A description of the view of realizability as quantifier elimination in the presence of quantifier alternation can be read in Section IV of this paper (PDF).

A TLA+ specification of realizability is the TLA+ module Realizability.tla. In particular, the alternation of quantifiers is present there in that:

IsRealizable(..., ...) <=> \E f, g, mem0:  \AA x, y:  ...
  • The symbol \E denotes existential quantification of constants (identifiers whose values remain unchanged throughout behavior steps).

  • The symbol \AA denotes universal quantification of variables (identifiers whose values can change over behavior steps).

  • In TLA+, a "behavior" is an infinite sequence of states. (More precisely, a behavior is a function that maps each natural number to a state; this function is itself in the metatheory of TLA+.)

  • In TLA+, a "state" is an assignment of values to names (of variables). (More precisely, a state is a function that maps each variable name to a value; this function is itself in the metatheory of TLA+.)

  • a "value" of a variable is a "set" in the metatheory of TLA+, when talking about states within the metatheory. Such a metatheoretic value is the semantics of the "value" that that variable represents within the object theory, TLA+.

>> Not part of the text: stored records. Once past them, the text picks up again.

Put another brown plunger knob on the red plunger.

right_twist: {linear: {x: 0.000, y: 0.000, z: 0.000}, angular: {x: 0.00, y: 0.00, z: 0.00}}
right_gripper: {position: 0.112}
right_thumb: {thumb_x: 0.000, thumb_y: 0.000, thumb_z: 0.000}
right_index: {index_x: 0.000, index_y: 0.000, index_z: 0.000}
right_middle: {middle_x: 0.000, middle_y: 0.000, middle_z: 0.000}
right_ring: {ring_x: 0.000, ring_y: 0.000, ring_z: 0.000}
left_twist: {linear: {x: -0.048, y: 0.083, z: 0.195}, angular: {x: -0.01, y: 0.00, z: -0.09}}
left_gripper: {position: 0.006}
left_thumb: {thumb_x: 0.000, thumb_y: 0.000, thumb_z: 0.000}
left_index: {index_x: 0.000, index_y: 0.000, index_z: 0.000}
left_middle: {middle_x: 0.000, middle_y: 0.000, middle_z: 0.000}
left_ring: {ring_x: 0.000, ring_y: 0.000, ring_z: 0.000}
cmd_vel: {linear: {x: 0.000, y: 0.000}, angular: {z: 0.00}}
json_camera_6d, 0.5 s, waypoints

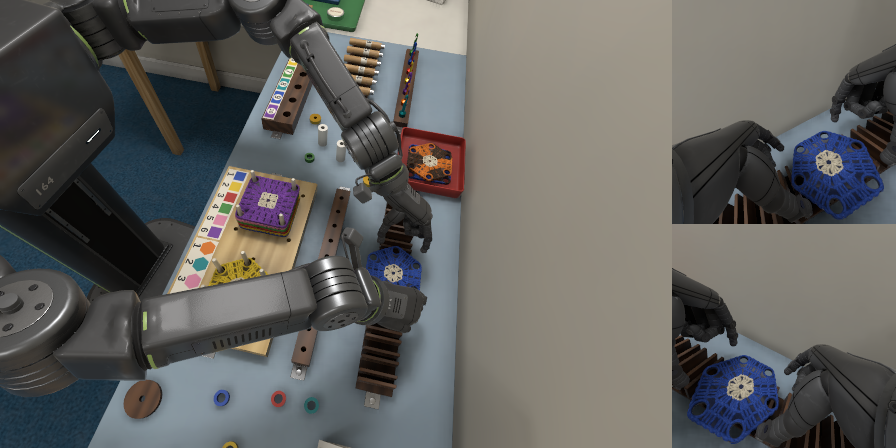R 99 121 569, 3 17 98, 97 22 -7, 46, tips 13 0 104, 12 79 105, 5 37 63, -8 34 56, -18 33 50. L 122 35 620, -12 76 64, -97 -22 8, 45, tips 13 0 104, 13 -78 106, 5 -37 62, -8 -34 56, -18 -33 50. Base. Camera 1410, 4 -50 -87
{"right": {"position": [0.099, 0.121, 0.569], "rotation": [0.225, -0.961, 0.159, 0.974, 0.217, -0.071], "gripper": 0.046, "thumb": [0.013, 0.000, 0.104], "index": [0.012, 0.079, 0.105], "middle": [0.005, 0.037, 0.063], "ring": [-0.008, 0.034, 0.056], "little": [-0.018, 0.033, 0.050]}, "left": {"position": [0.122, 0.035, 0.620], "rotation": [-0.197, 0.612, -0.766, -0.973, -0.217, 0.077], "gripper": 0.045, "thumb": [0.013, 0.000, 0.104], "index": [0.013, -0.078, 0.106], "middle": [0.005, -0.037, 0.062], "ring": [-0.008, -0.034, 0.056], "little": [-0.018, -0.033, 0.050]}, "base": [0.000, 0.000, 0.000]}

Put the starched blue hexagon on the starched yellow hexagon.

    So there are two set theories present in this discussion:

    • the set theory within TLA+ (the object theory is TLA+)
    • the set theory within the metatheory of TLA+.

    The metatheory of TLA+ is where the semantics of TLA+ is defined. Inside the metatheory of TLA+, expressions of the object language TLA+ take the form of strings of the metatheory (those strings are "values" in the set theory of the metatheory, thus sets in the metatheory).

More about this formalization of realizability in TLA+ can be found in this document.

A formal definition of open systems and closed systems can be found in this paper (PDF), which describes also the definition of realizability.